Week Ahead: Economic Indicators (EU)
EU, Week Ahead

Week Ahead: Economic Indicators (EU)

Hey, Traders!
For the October 7th week, here is a list of all of the major economic indicators being released during the EU Session, with a brief synopsis of what they represent and what to possibly expect from the markets in reaction.


Monday 7th October
02:00 ET
German Industrial Orders
Manufacturers’ orders are a leading indicator for industrial production.
The figures are calculated every month by the Federal Statistical Office and represent the value of all orders for the delivery of self-made products confirmed by industrial enterprises with 50 or more employees in the respective reporting period.
The results are broken down by both sector and region of origin (domestic and foreign split into euro area and non-euro area). Monthly volatility can be very high, so moving averages give a much better guide to underlying trends.
What to expect:
A reading that is stronger than forecast is generally supportive (bullish) for the Euro, while a weaker than forecast reading is generally negative (bearish) for the Euro.


Tuesday 8th October
02:00 ET
German Industrial Production
Industrial production measures the physical output of the nation’s factories, mines and utilities. Data are collected from companies in the sector with fifty or more employees and include mining and quarrying, manufacturing, energy and, in contrast to its Eurozone counterpart, construction.
Investors want to keep their finger on the pulse of the economy because it usually dictates how various types of investments will perform.
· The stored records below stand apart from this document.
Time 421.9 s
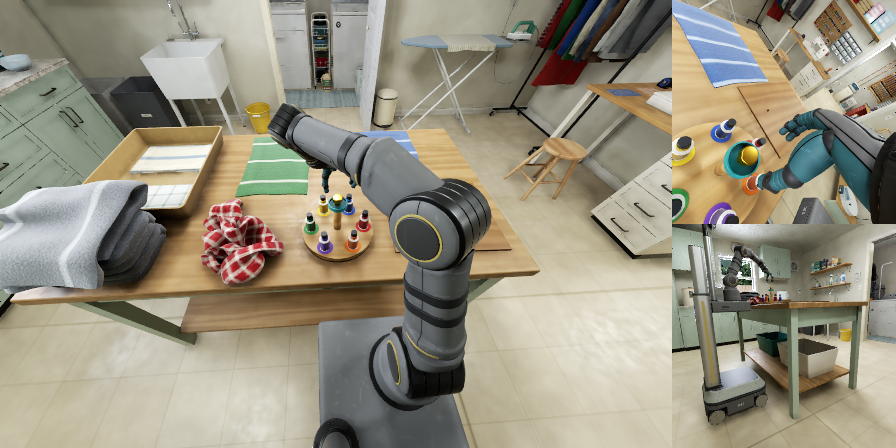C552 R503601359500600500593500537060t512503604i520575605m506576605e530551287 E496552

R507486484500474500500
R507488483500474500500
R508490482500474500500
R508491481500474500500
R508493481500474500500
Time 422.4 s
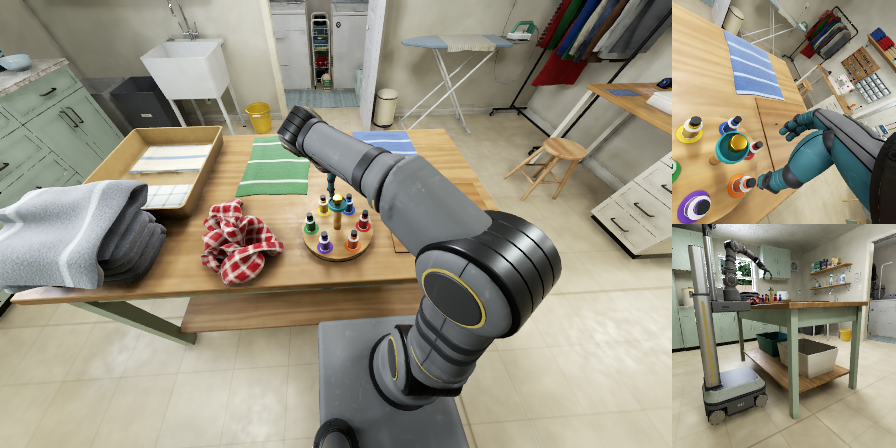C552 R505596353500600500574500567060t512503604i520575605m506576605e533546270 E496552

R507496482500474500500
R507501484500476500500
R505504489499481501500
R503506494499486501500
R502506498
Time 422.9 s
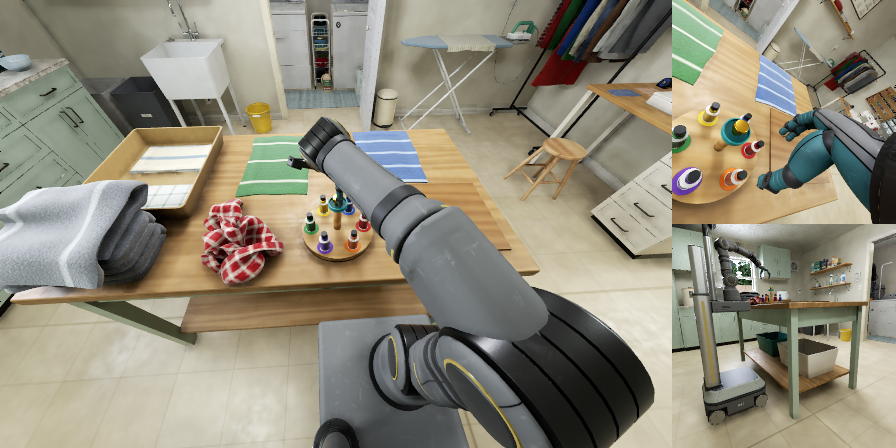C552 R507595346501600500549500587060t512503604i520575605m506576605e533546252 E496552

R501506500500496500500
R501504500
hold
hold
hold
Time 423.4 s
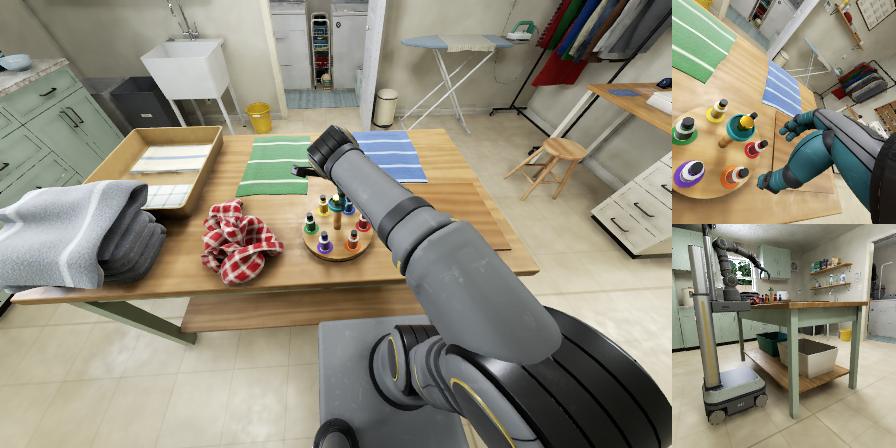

The stock market likes to see healthy economic growth because that translates to higher corporate profits. The bond market prefers more subdued growth that will not lead to inflationary pressures. By tracking economic data such as industrial production, investors will know what the economic backdrop is for these markets and their portfolios.
Like the manufacturing orders data, the production index has the advantage of being available in a timely manner giving a more current view of business activity. Those responding to the data collection survey account for about 80 percent of total industrial production. Like the PPI and the orders data, construction is excluded.
What to expect:
A higher than expected reading should be taken as positive/bullish for the EUR, while a lower than expected reading should be taken as negative/bearish for the EUR.


Friday 11th October
02:00 ET
UK GDP
Gross Domestic Product (GDP) measures the total value of a country’s industrial output over a given period. It consists of the aggregate domestic production of goods and services by individuals, businesses, and government.
GDP data is available in dollar or index form. U.K. GDP QoQ is the comparison of growth from one fiscal quarter to the next, represented in a percentage format.GDPQoQ is a leading indicator of U.K. economic health. High levels of GDP growth are viewed as being positive for U.K. indices as well as the GBP.
What to expect:
Low levels of growth are negative to most asset classes and are common to recessionary cycles. The Bank of England (BOE) places a great deal of emphasis on monthly and yearly GDP. Robust growth is often a prelude to monetary tightening, while stagnate levels provide an environment conducive to Quantitative Easing (QE).Traders monitor GDP (MoM) releases closely. Abnormal reports may cause rapid buying or selling of the U.K. indices or GBP. Currency, equities, and commodities markets all exhibit enhanced degrees of volatility surrounding the GDP release.

German HICP
The Harmonized Index of Consumer Prices is an index of consumer prices calculated and published by Destatis, on the basis of a statistical methodology that has been harmonized across all EU member states. HICP is a measure of prices used by the Governing Council of the EU to define and assess price stability in the euro area as a whole in quantitative terms.
What to expect:
By tracking inflation, whether high or low, rising or falling, investors can anticipate how different types of investments will perform. Over the long run, the bond market will rally (fall) when increases in the CPI are small (large). The equity market rallies with the bond market because low inflation promises low interest rates and is good for profits.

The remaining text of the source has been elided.